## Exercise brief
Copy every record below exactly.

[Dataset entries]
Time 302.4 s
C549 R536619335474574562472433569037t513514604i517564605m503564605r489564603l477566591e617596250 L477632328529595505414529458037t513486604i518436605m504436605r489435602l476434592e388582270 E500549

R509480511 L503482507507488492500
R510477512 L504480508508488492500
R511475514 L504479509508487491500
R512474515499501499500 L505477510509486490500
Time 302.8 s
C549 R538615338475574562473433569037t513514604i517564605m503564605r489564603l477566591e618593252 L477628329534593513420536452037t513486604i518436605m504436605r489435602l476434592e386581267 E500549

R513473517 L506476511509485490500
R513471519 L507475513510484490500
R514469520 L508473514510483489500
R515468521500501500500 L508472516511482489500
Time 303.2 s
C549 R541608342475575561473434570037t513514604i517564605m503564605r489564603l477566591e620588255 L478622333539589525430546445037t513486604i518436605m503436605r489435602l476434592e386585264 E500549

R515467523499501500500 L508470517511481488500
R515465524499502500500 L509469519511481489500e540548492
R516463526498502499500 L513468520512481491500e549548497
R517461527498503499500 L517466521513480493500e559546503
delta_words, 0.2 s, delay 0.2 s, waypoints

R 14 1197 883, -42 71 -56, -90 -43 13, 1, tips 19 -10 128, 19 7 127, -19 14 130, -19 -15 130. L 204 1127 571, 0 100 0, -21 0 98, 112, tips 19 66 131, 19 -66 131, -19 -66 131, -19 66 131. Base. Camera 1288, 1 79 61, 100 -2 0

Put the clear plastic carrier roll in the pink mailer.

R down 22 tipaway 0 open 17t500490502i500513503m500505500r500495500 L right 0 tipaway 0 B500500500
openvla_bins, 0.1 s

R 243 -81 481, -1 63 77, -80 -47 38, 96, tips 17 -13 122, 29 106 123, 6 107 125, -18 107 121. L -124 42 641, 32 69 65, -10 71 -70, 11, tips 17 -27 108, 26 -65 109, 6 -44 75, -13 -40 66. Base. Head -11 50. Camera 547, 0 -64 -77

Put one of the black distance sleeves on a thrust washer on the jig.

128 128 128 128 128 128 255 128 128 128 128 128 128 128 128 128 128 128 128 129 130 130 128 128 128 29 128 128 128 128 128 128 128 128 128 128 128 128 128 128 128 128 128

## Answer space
Time 302.4 s
C549 R536619335474574562472433569037t513514604i517564605m503564605r489564603l477566591e617596250 L477632328529595505414529458037t513486604i518436605m504436605r489435602l476434592e388582270 E500549

R509480511 L503482507507488492500
R510477512 L504480508508488492500
R511475514 L504479509508487491500
R512474515499501499500 L505477510509486490500
Time 302.8 s
C549 R538615338475574562473433569037t513514604i517564605m503564605r489564603l477566591e618593252 L477628329534593513420536452037t513486604i518436605m504436605r489435602l476434592e386581267 E500549

R513473517 L506476511509485490500
R513471519 L507475513510484490500
R514469520 L508473514510483489500
R515468521500501500500 L508472516511482489500
Time 303.2 s
C549 R541608342475575561473434570037t513514604i517564605m503564605r489564603l477566591e620588255 L478622333539589525430546445037t513486604i518436605m503436605r489435602l476434592e386585264 E500549

R515467523499501500500 L508470517511481488500
R515465524499502500500 L509469519511481489500e540548492
R516463526498502499500 L513468520512481491500e549548497
R517461527498503499500 L517466521513480493500e559546503
delta_words, 0.2 s, delay 0.2 s, waypoints

R 14 1197 883, -42 71 -56, -90 -43 13, 1, tips 19 -10 128, 19 7 127, -19 14 130, -19 -15 130. L 204 1127 571, 0 100 0, -21 0 98, 112, tips 19 66 131, 19 -66 131, -19 -66 131, -19 66 131. Base. Camera 1288, 1 79 61, 100 -2 0

Put the clear plastic carrier roll in the pink mailer.

R down 22 tipaway 0 open 17t500490502i500513503m500505500r500495500 L right 0 tipaway 0 B500500500
openvla_bins, 0.1 s

R 243 -81 481, -1 63 77, -80 -47 38, 96, tips 17 -13 122, 29 106 123, 6 107 125, -18 107 121. L -124 42 641, 32 69 65, -10 71 -70, 11, tips 17 -27 108, 26 -65 109, 6 -44 75, -13 -40 66. Base. Head -11 50. Camera 547, 0 -64 -77

Put one of the black distance sleeves on a thrust washer on the jig.

128 128 128 128 128 128 255 128 128 128 128 128 128 128 128 128 128 128 128 129 130 130 128 128 128 29 128 128 128 128 128 128 128 128 128 128 128 128 128 128 128 128 128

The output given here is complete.